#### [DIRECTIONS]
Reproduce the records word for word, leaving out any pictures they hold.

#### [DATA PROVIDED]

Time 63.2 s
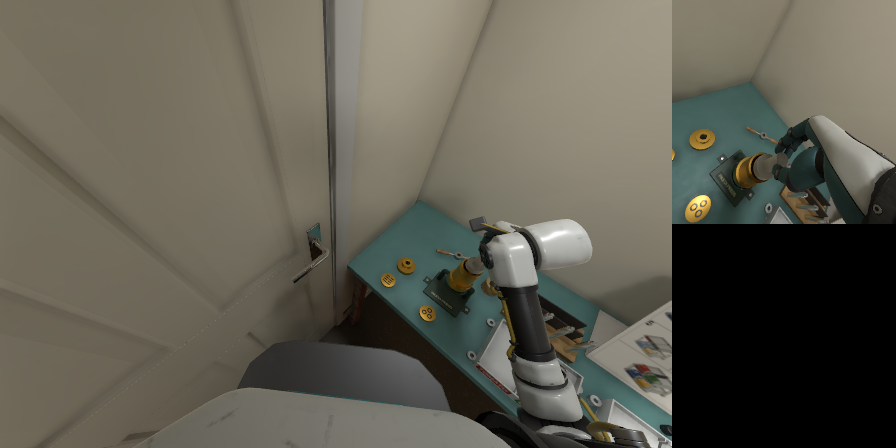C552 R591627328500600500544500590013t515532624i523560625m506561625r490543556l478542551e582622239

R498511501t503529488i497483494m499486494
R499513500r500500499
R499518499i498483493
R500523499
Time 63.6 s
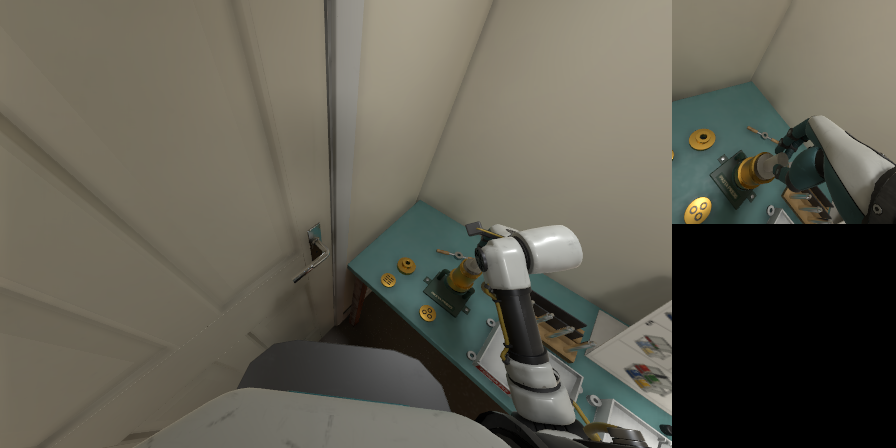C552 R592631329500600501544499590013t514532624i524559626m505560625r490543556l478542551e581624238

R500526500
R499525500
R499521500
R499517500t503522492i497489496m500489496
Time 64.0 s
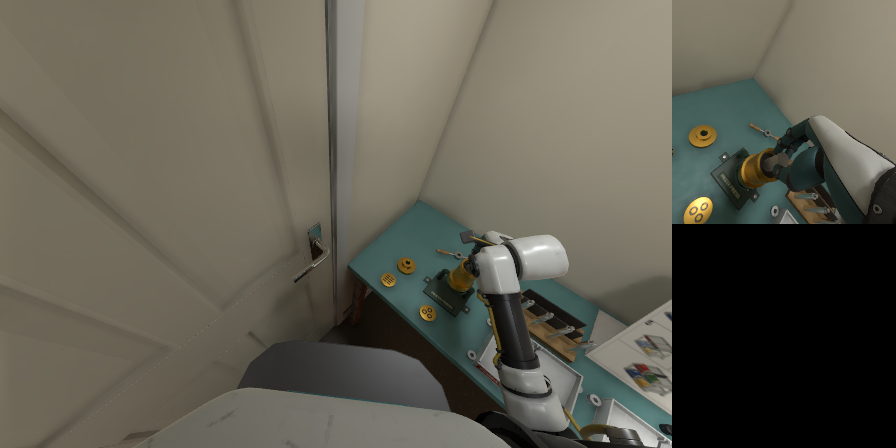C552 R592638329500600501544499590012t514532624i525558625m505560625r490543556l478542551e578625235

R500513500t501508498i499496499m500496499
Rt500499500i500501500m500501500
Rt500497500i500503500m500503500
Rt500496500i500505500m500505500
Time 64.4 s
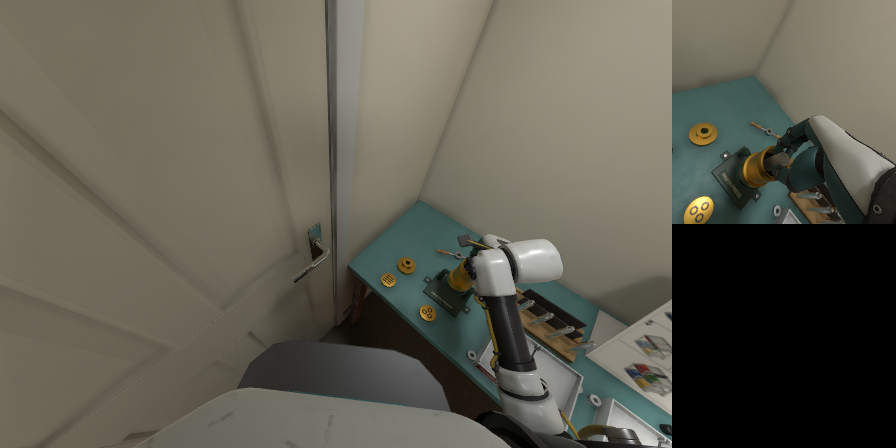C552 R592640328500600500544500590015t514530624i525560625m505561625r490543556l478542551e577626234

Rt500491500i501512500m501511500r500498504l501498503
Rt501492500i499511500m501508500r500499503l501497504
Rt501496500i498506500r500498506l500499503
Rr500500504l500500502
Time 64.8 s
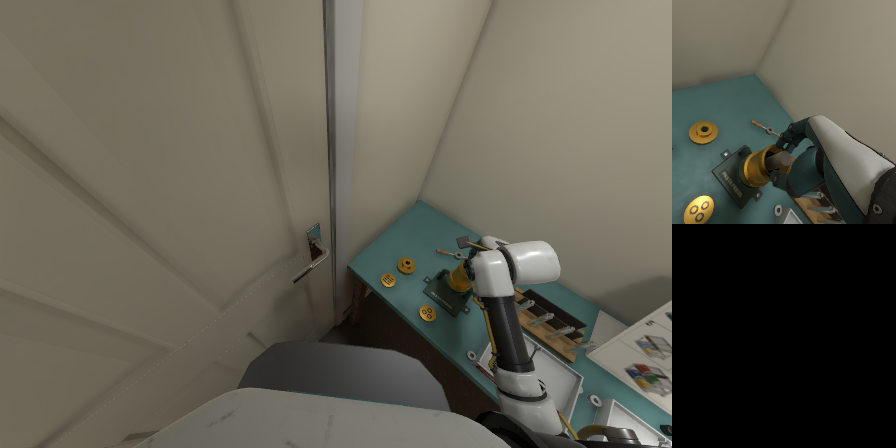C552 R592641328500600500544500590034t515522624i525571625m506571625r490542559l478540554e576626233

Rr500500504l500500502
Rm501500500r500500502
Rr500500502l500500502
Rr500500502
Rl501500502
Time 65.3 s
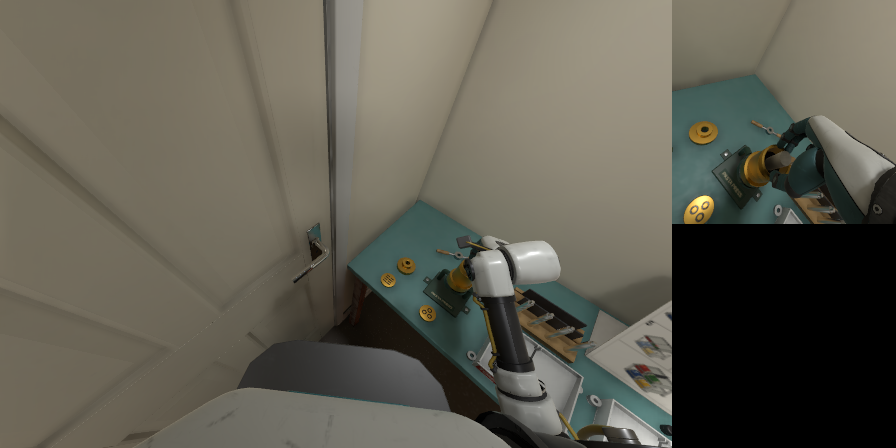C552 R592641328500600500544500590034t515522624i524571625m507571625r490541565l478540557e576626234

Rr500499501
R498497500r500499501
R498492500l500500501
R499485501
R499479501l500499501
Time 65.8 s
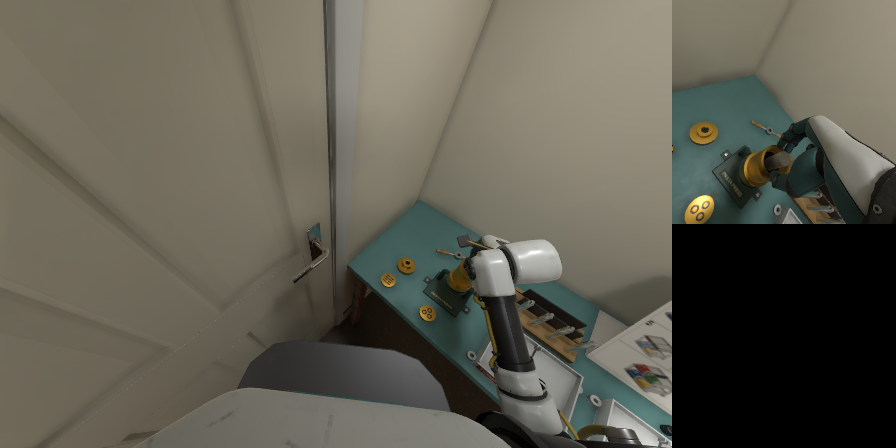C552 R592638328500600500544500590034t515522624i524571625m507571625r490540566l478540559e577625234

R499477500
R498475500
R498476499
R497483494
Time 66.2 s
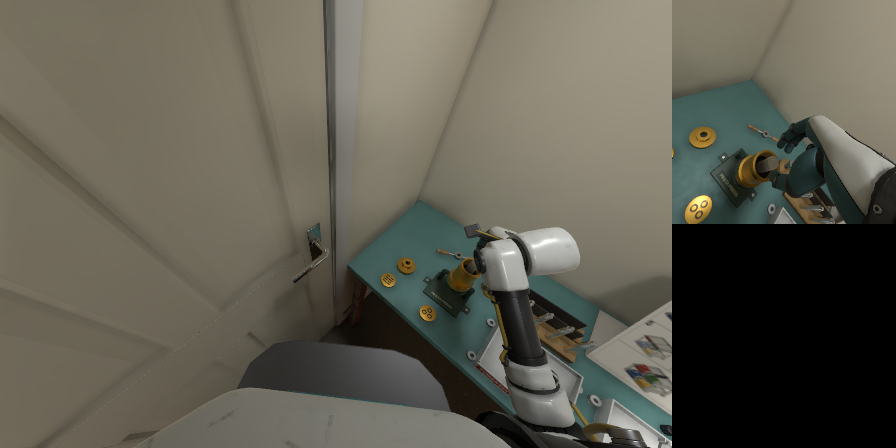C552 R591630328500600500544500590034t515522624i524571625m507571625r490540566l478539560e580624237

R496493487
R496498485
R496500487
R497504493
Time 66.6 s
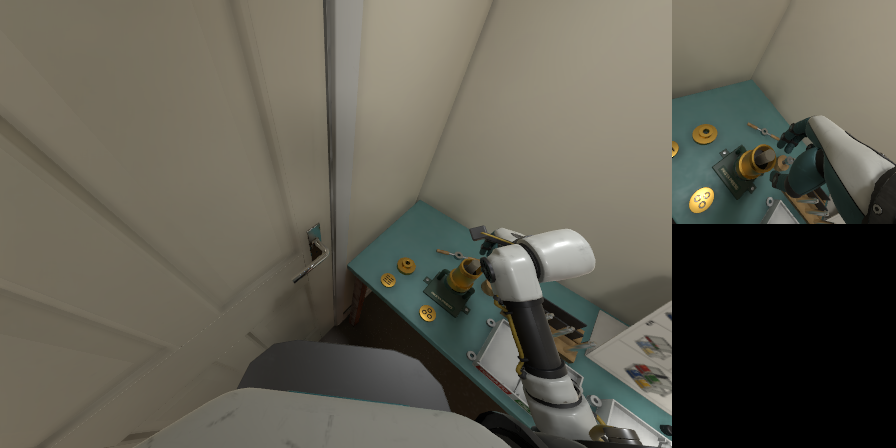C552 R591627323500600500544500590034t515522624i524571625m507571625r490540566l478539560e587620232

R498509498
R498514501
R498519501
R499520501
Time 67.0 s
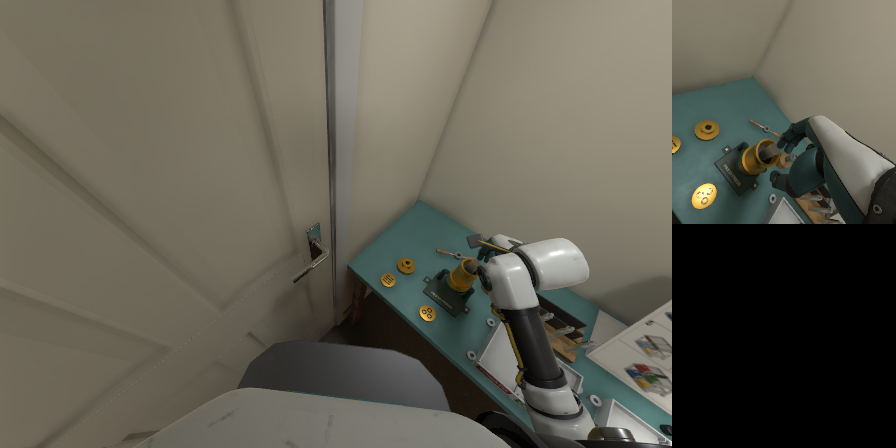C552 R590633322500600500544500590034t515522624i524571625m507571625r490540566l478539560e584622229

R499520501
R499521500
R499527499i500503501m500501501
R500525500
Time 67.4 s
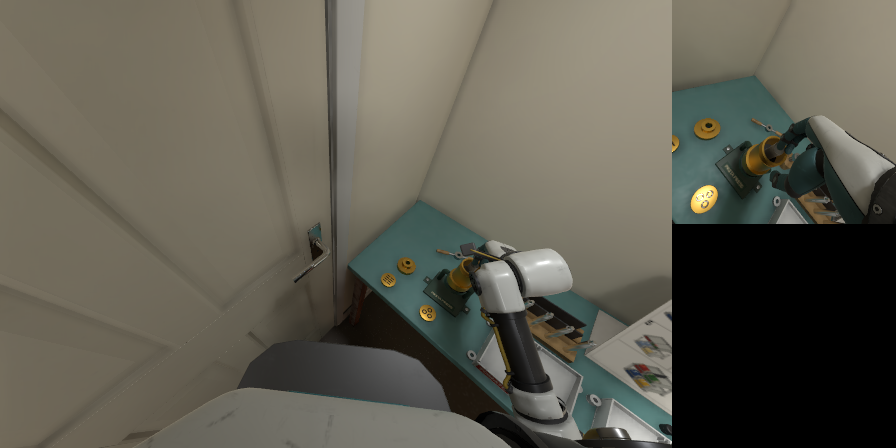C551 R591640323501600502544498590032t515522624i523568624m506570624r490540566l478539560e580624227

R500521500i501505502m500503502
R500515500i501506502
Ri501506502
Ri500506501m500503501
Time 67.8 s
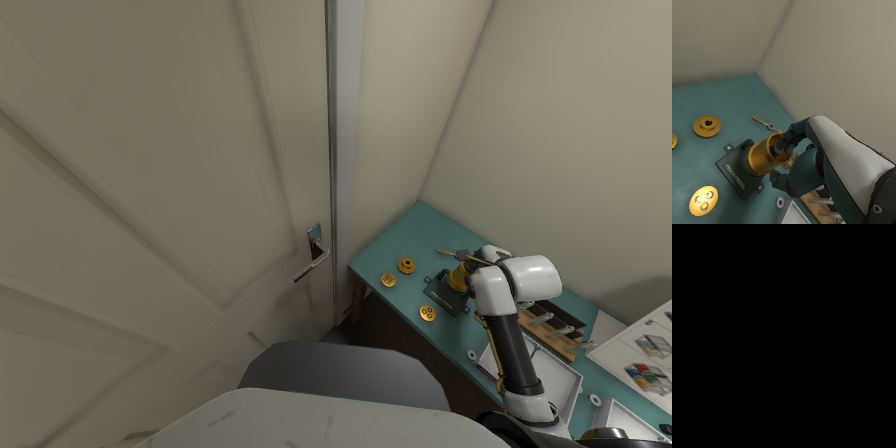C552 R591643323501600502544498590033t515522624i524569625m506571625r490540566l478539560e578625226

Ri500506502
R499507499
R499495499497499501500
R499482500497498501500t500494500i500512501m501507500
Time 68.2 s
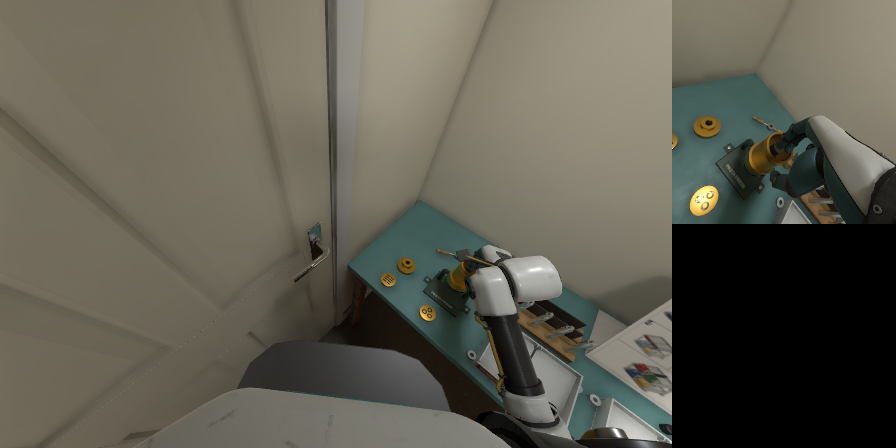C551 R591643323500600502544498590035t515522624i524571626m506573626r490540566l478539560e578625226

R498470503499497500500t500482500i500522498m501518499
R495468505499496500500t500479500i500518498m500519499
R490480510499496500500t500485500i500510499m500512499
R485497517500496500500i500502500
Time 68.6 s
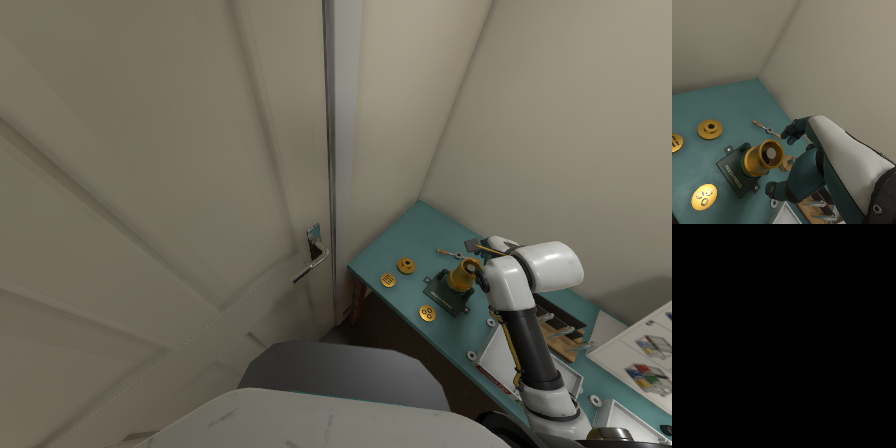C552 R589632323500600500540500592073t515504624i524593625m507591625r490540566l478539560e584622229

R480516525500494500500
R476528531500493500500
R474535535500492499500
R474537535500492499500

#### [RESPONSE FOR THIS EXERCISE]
Time 63.2 s
C552 R591627328500600500544500590013t515532624i523560625m506561625r490543556l478542551e582622239

R498511501t503529488i497483494m499486494
R499513500r500500499
R499518499i498483493
R500523499
Time 63.6 s
C552 R592631329500600501544499590013t514532624i524559626m505560625r490543556l478542551e581624238

R500526500
R499525500
R499521500
R499517500t503522492i497489496m500489496
Time 64.0 s
C552 R592638329500600501544499590012t514532624i525558625m505560625r490543556l478542551e578625235

R500513500t501508498i499496499m500496499
Rt500499500i500501500m500501500
Rt500497500i500503500m500503500
Rt500496500i500505500m500505500
Time 64.4 s
C552 R592640328500600500544500590015t514530624i525560625m505561625r490543556l478542551e577626234

Rt500491500i501512500m501511500r500498504l501498503
Rt501492500i499511500m501508500r500499503l501497504
Rt501496500i498506500r500498506l500499503
Rr500500504l500500502
Time 64.8 s
C552 R592641328500600500544500590034t515522624i525571625m506571625r490542559l478540554e576626233

Rr500500504l500500502
Rm501500500r500500502
Rr500500502l500500502
Rr500500502
Rl501500502
Time 65.3 s
C552 R592641328500600500544500590034t515522624i524571625m507571625r490541565l478540557e576626234

Rr500499501
R498497500r500499501
R498492500l500500501
R499485501
R499479501l500499501
Time 65.8 s
C552 R592638328500600500544500590034t515522624i524571625m507571625r490540566l478540559e577625234

R499477500
R498475500
R498476499
R497483494
Time 66.2 s
C552 R591630328500600500544500590034t515522624i524571625m507571625r490540566l478539560e580624237

R496493487
R496498485
R496500487
R497504493
Time 66.6 s
C552 R591627323500600500544500590034t515522624i524571625m507571625r490540566l478539560e587620232

R498509498
R498514501
R498519501
R499520501
Time 67.0 s
C552 R590633322500600500544500590034t515522624i524571625m507571625r490540566l478539560e584622229

R499520501
R499521500
R499527499i500503501m500501501
R500525500
Time 67.4 s
C551 R591640323501600502544498590032t515522624i523568624m506570624r490540566l478539560e580624227

R500521500i501505502m500503502
R500515500i501506502
Ri501506502
Ri500506501m500503501
Time 67.8 s
C552 R591643323501600502544498590033t515522624i524569625m506571625r490540566l478539560e578625226

Ri500506502
R499507499
R499495499497499501500
R499482500497498501500t500494500i500512501m501507500
Time 68.2 s
C551 R591643323500600502544498590035t515522624i524571626m506573626r490540566l478539560e578625226

R498470503499497500500t500482500i500522498m501518499
R495468505499496500500t500479500i500518498m500519499
R490480510499496500500t500485500i500510499m500512499
R485497517500496500500i500502500
Time 68.6 s
C552 R589632323500600500540500592073t515504624i524593625m507591625r490540566l478539560e584622229

R480516525500494500500
R476528531500493500500
R474535535500492499500
R474537535500492499500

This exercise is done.